TRiP is organized into 7 files. Open trip.h for the complete map.
| File | Lines | What it contains |
|---|---|---|
trip.h |
~900 | The map. Every type, struct, global, and declaration. |
math.c |
~3000 | Tensor ops, each forward+backward paired side by side: matmul, softmax, layernorm, RMSnorm, RoPE, attention, FFN activations, vector arithmetic |
forward.c |
~1500 | Forward pass orchestration + token sampling |
backward.c |
~1500 | Backward pass + AdamW optimizer + gradient management |
model.c |
~5500 | Checkpoint I/O, model init, memory management, tokenizer, vision preprocessing |
utils.c |
~1000 | Logging, JSON parser, terminal I/O, JPEG/X11 image handling |
main.c |
~1900 | CLI argument parsing, chat loop, training loop, inference loop |
TRiP implements a transformer from first principles in C. No PyTorch, no TensorFlow, no ONNX — just linear algebra on arrays of floats.

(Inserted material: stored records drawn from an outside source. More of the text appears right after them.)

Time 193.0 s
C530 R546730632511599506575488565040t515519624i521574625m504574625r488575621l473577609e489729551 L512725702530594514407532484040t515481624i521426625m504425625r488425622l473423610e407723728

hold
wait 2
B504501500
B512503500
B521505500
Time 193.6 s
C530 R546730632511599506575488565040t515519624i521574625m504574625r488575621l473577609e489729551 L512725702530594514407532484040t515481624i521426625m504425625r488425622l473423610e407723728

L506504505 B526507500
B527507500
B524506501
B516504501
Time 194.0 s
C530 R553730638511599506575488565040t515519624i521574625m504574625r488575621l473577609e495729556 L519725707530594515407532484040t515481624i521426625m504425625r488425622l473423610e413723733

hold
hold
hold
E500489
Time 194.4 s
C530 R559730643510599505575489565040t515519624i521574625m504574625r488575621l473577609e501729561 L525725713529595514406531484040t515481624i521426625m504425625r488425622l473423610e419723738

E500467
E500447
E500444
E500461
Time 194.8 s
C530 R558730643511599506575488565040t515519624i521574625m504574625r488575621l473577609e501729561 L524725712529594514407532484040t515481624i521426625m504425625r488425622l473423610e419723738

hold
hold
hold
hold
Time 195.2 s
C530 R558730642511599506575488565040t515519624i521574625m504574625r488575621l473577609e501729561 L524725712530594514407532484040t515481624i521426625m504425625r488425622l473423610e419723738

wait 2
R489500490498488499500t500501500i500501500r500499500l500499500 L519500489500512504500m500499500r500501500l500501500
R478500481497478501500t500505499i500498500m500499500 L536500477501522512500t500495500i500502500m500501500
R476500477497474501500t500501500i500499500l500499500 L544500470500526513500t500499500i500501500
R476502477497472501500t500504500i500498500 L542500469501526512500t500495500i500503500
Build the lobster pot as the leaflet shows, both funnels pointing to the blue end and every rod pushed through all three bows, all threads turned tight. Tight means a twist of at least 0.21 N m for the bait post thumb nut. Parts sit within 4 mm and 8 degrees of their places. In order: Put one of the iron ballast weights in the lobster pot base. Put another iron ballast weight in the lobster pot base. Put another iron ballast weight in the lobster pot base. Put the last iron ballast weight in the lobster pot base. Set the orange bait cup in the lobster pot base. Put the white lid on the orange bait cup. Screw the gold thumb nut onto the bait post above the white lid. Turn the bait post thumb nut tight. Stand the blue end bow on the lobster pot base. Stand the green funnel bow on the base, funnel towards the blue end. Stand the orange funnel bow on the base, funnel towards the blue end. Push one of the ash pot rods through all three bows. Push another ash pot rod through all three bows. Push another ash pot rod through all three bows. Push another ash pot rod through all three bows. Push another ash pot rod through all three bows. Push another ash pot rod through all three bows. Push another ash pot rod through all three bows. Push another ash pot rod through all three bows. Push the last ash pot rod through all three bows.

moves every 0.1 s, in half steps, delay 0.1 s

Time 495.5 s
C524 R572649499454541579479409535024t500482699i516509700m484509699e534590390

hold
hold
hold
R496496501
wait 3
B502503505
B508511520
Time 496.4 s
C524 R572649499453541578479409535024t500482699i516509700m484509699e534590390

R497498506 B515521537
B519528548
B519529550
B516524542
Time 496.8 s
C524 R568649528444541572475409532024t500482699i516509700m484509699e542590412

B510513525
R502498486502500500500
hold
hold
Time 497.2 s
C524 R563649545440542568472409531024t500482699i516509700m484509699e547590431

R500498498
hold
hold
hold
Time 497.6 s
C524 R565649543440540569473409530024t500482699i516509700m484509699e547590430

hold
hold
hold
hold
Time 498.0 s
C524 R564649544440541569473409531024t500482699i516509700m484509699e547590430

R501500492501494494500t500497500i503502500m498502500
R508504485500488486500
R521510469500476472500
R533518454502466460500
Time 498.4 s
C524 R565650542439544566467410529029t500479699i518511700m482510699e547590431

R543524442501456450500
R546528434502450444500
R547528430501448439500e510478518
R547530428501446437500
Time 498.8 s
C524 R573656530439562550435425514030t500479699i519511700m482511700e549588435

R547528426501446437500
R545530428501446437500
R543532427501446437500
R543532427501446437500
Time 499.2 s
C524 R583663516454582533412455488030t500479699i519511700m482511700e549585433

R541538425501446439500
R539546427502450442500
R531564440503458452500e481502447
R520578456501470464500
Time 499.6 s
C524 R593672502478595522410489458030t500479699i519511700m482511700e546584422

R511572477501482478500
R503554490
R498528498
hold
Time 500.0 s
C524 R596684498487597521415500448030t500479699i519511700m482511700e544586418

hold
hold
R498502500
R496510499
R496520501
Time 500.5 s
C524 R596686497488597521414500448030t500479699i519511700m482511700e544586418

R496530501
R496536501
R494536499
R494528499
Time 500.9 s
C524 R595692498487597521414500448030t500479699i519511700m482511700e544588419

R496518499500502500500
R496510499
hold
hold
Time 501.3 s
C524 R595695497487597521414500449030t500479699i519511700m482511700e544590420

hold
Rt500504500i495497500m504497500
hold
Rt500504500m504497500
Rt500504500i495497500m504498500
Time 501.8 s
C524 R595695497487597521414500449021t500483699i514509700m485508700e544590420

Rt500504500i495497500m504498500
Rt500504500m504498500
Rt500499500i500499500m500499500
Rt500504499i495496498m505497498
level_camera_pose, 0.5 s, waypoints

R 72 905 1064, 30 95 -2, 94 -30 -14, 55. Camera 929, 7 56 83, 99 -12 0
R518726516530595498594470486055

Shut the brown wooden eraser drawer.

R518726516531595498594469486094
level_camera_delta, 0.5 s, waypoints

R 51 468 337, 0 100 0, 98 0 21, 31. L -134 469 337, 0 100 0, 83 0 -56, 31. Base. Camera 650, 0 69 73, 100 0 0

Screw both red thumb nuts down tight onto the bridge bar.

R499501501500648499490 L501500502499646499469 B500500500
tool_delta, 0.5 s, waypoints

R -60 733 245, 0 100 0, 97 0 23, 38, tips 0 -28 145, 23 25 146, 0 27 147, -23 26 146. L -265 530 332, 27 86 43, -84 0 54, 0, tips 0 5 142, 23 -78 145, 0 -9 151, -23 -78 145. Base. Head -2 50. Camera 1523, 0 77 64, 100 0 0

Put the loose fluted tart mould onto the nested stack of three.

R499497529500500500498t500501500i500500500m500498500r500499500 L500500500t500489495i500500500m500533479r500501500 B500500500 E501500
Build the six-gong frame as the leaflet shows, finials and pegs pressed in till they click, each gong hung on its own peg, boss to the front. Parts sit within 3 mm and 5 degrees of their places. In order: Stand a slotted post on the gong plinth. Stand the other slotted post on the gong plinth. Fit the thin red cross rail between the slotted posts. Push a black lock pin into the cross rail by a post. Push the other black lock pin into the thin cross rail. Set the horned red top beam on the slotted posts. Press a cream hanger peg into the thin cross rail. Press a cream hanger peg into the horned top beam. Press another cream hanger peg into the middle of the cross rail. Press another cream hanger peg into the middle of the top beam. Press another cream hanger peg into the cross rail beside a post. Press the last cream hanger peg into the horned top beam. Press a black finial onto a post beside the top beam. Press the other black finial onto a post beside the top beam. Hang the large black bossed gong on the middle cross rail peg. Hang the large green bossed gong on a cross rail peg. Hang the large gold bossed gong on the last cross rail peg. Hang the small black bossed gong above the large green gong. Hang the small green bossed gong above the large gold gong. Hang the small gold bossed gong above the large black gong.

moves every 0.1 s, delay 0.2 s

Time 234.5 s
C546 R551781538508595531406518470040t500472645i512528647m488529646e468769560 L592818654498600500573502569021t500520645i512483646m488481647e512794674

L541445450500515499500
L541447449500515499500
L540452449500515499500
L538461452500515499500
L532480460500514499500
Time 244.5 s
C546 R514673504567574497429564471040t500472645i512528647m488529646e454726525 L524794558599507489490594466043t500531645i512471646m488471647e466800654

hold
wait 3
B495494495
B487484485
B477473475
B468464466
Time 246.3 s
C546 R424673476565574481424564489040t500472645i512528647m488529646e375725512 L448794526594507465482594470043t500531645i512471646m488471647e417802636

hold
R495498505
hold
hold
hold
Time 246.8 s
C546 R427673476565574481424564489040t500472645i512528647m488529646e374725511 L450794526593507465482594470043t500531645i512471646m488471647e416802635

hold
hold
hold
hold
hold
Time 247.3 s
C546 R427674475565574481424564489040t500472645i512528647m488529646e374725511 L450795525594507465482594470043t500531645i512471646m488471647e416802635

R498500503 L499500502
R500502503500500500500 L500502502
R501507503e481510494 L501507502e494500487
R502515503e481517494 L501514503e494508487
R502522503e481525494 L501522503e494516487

The residual stream is the central concept: a vector that flows through the model like data on a bus. Each layer reads from it, processes it through attention and a feed-forward network, and writes back to it. The forward pass walks the layers top to bottom; the backward pass walks them bottom to top, computing gradients via the chain rule.
Every math operation (math.c) is implemented as a forward+backward pair: you can read rmsnorm() and immediately below it rmsnorm_backward(), and see exactly how the gradient flows through the same computation in reverse.
I put a lot of comments in the code, both as reminders to me, and to render TRiP basically an annotated school book about transformers.
For a deeper understanding of backpropagation, see Andrej Karpathy's lecture; TRiP would never have existed without his work.
CC BY-NC 4.0 — free to use, study, modify, and share for non-commercial purposes, with attribution. For commercial licensing, contact the author.